Beginning with the first issues of British Columbia Wine Trails in 1991, founding editor David Gamble originally sought out as much information from local wineries as he could get. “We provided and opportunity for the wineries to talk to their potential customers,” explains Gamble looking back in 2016. “It was always meant to be a consumer publication. What would the consumers want to know?”

Early articles featured the youthful stories of a growing new wine industry and culture.To what heights can Okanagan Valley wines aspire?” reads the inquisitive first line from an early article in 1991.

The early issues were filled with stories about the Okanagan Valley, the people who made wine, sneak previews of new wineries that were just starting production, and speculations on the quality of the vintage. The growing readership of wine lovers became excited to read about new wines and new wineries on the horizon. Wineries were extremely enthusiastic for an outlet to tell their story through this new wine-oriented publication and were more than happy to provide anything Gamble needed to know. “There was always more information than we could use,” recalls Gamble.

Within the first few years, a clear layout style emerged that grouped articles and advertisements together by geographical region. Each region had its own original map to help readers locate the wineries and other producers as well as local resorts, restaurants, and attractions to help people plan their excursions. That regionally-focused style has largely been maintained to the present, although with mobile technology today the maps are less needed today than they were in the 1990’s.

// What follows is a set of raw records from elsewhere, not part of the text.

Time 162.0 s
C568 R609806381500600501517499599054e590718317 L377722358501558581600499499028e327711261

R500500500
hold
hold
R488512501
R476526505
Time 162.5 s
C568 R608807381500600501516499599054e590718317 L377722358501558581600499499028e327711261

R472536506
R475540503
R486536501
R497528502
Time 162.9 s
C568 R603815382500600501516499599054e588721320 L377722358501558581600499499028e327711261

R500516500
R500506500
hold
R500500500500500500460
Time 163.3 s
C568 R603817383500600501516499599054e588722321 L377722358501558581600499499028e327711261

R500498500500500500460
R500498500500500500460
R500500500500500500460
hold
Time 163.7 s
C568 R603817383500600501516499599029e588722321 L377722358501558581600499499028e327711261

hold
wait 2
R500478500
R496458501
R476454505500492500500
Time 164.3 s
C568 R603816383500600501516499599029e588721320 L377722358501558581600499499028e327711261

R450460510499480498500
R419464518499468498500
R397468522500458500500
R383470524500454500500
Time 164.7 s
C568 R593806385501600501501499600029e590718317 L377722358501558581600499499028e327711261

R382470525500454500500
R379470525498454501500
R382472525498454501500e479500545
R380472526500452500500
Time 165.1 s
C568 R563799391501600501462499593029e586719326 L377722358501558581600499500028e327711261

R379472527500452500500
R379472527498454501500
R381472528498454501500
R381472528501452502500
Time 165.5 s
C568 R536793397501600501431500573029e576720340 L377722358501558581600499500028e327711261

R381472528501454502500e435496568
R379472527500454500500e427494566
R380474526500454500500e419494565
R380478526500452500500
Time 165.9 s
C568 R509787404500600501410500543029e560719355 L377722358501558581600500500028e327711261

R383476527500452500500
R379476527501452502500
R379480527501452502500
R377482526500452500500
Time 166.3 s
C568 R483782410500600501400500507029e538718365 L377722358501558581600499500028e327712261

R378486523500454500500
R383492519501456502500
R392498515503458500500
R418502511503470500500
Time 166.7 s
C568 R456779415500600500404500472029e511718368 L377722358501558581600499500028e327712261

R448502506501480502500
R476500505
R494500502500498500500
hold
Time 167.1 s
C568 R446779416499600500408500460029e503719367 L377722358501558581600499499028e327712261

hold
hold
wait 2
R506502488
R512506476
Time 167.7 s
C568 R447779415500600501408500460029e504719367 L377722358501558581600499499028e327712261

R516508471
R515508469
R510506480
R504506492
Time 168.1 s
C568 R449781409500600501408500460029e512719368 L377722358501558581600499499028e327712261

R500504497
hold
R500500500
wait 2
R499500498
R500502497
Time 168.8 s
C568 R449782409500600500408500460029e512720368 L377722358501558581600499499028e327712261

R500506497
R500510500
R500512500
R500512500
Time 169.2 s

The articles were all about wine: wine making, wine tasting, wine and food culture, and the progress of the wine industry. Early articles featured the youthful stories of a growing new wine industry and culture. “To what heights can Okanagan Valley wines aspire?” reads the inquisitive first line from an early article in 1991. Another early article featured views from pioneering vineyard owner Joe Busnardo of Divino Winery who suggested that the Okanagan was at least 20 years away from developing its own wine style. Busnardo said not to “expect carbon copies of California Cabernet” but rather, “appreciate the different characteristics” from Okanagan-grown grapes. The spring 1992 issue proudly announced forthcoming wineries to BC’s newest wine-growing region, Vancouver Island, and featured profiles of the people who would soon create Blue Grouse, Vignetti Zanatta, and Venturi-Schulze among others. Part wine exploration and part Wim Wenders-style soul-searching, BC Wine Trails provided a critically important new forum for education and discovery about the new industry in BC. The educational element was an important part of the magazine. Nearly coinciding with the birth of BC Wine Trails, the British Columbia Wine Institute (BCWI) was created in 1990. Founding BCWI Executive Director Nick Clark recognized the importance of a publication dedicated to BC  wine and was a huge supporter from its inception. The new Vintner’s Quality Alliance (VQA) quality standards program had just been launched and BC  Wine Trails was the perfect place to help wine consumers learn about what it was. VQA was the first attempt at quality standards in BC ’s wine history and became a symbol of a new generation of quality wine producers. It distinguished the new, quality-driven wines from the “block and tackle” jug wines that had previously dominated BC’s wine industry. Clark’s successor Christine Coletta, continued to use BC  Wine Trails as an educational outlet by contributing regular feature columns and large BCWI promotion campaigns.

The BC  wine industry fundamentally changed more in the 1990’s than at any other time in its history. By the end of the millennium, BC’s wine industry was clearly breaking away from its jug wine past. More than any other publication, British Columbia Wine Trails documented much of those changes but, over the next ten years, would start going through changes of its own.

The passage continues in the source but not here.